Jiang Yiyue, Zhang Zheng, Ren Kangkang, Zhou Shujuan, Qiao Yang, Huang Weilu, Zhang Nanyang, Xu Hanyan, Xu Xinping, Wen Bing, Zhang Wei, Yin Lu
Jiangxi Provincial Key Laboratory of Respiratory Diseases, Jiangxi Institute of Respiratory Disease, The Department of Respiratory and Critical Care Medicine, The First Affiliated Hospital, Jiangxi Medical College, Nanchang University, Nanchang, Jiangxi, 330209, China.
Jiangxi Hospital of China-Japan Friendship Hospital, Nanchang, Jiangxi, 330209, China.
J Biol Eng. 2025 Jun 3;19(1):52. doi: 10.1186/s13036-025-00524-w.
Dental pulp-derived mesenchymal stromal cells (DPMSCs) represent a promising avenue for regenerative medicine. However, the therapeutic potency of DPMSCs is substantially influenced by their functional heterogeneity emerging during ex vivo expansion. Therefore, identifying and selecting the most potent subpopulation of DPMSCs following expansion is key to improving therapeutic efficacy and consistency. Nevertheless, conventional methods for isolating stem cell subpopulations are largely impractical for clinical-scale bioprocessing, primarily due to their high cost and limited throughput. Recent research has unveiled a strong correlation between the biophysical characteristics of culture-expanded stem cells and their functional attributes, thereby raising the prospect of employing high-throughput, cost-effective biophysical sorting techniques to isolate functionally distinct subpopulations.
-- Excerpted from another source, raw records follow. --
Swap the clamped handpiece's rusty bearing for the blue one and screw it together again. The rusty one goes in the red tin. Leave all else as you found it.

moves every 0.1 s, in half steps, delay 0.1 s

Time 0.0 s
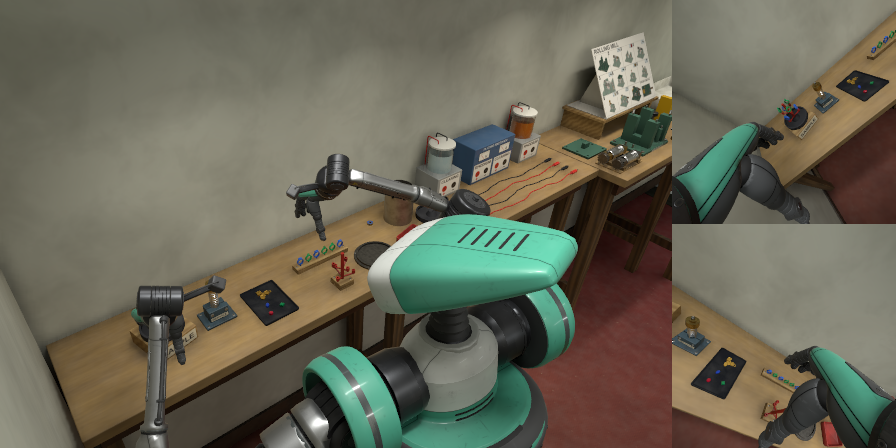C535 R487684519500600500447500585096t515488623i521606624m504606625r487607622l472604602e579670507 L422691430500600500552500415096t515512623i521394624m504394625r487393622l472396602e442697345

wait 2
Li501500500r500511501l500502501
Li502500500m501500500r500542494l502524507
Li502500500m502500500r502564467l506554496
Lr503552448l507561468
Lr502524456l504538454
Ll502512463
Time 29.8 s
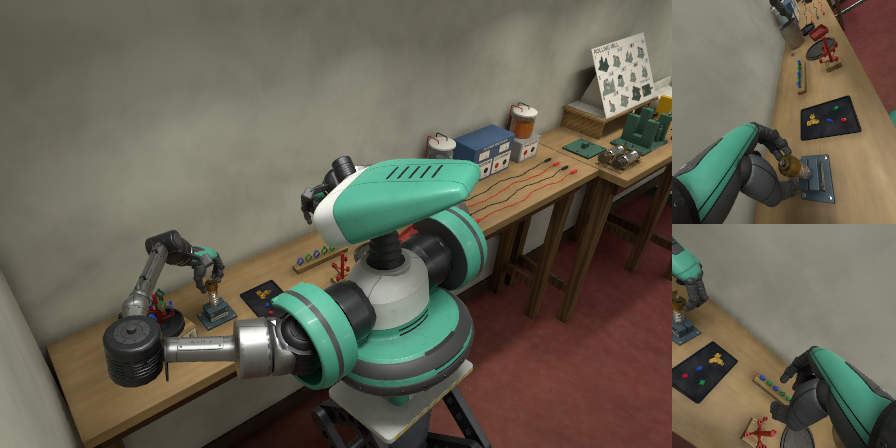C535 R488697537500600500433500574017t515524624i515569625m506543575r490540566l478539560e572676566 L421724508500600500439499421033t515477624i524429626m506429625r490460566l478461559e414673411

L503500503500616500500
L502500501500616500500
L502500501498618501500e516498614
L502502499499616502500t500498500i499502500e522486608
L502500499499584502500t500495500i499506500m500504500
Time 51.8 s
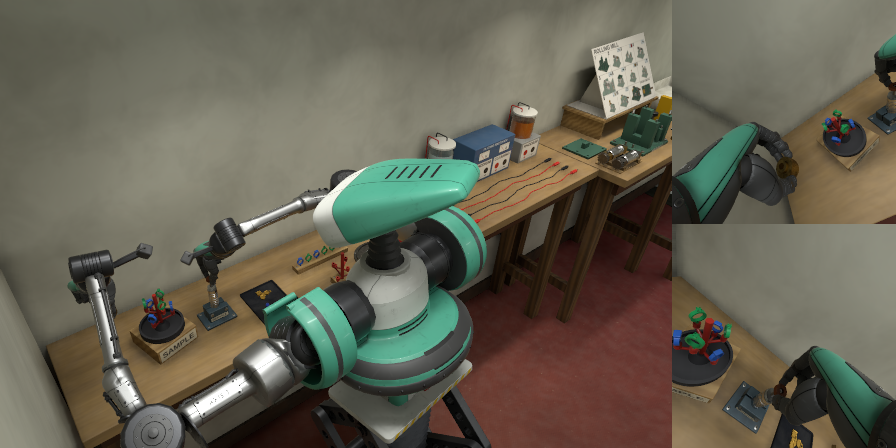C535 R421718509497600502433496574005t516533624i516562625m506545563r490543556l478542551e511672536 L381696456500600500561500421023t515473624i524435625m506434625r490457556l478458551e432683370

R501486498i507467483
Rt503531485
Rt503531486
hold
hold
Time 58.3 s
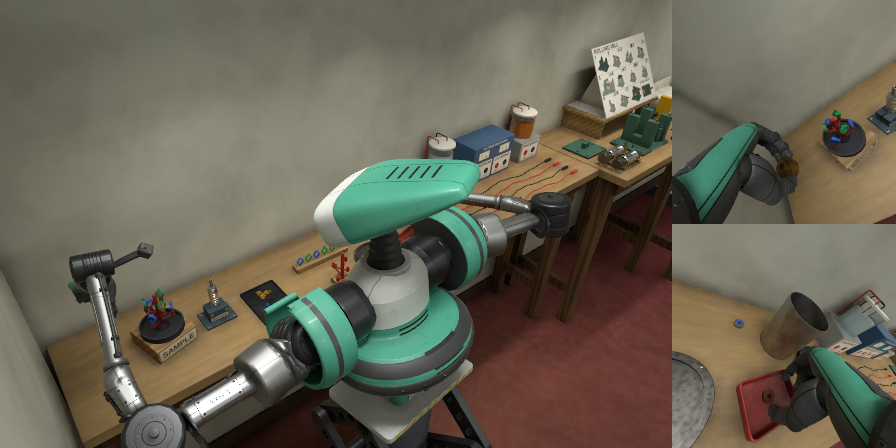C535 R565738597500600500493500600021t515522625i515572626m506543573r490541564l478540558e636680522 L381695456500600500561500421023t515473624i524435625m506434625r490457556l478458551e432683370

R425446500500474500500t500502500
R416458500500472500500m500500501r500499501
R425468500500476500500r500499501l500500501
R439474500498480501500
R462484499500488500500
A high-throughput microfluidic chip was implemented to perform label-free separation of culture-expanded DPMSC subpopulations based on their varying cell sizes, utilizing the principle of Dean flow fractionation.
Leveraging this microfluidic technology, culture-expanded DPMSCs, isolated from the third molar teeth of adult donors, were fractionated into four subpopulations, each distinguished by distinct average cell diameters ranging from 14.3 to 20.5 μm. The medium-sized subpopulations (15.2 to 18.6 μm) demonstrated the highest colony-forming efficiency. In contrast, the large-sized subpopulation (18.6 to 20.5 μm) showed enhanced osteogenic and chondrogenic potencies in vitro, alongside superior abilities to suppress T cell proliferation and reverse macrophage M1 polarization in different co-culture settings. Furthermore, transcriptomic analysis revealed a progressively shifting gene expression profile with the change in DPMSC size. The large- and medium-sized subpopulation upregulates genes involved in immune responses, calcium signaling, and ECM-receptor interaction, while the small-sized subpopulation downregulates genes associated with immune response pathways, cell cycle, and growth factor activities.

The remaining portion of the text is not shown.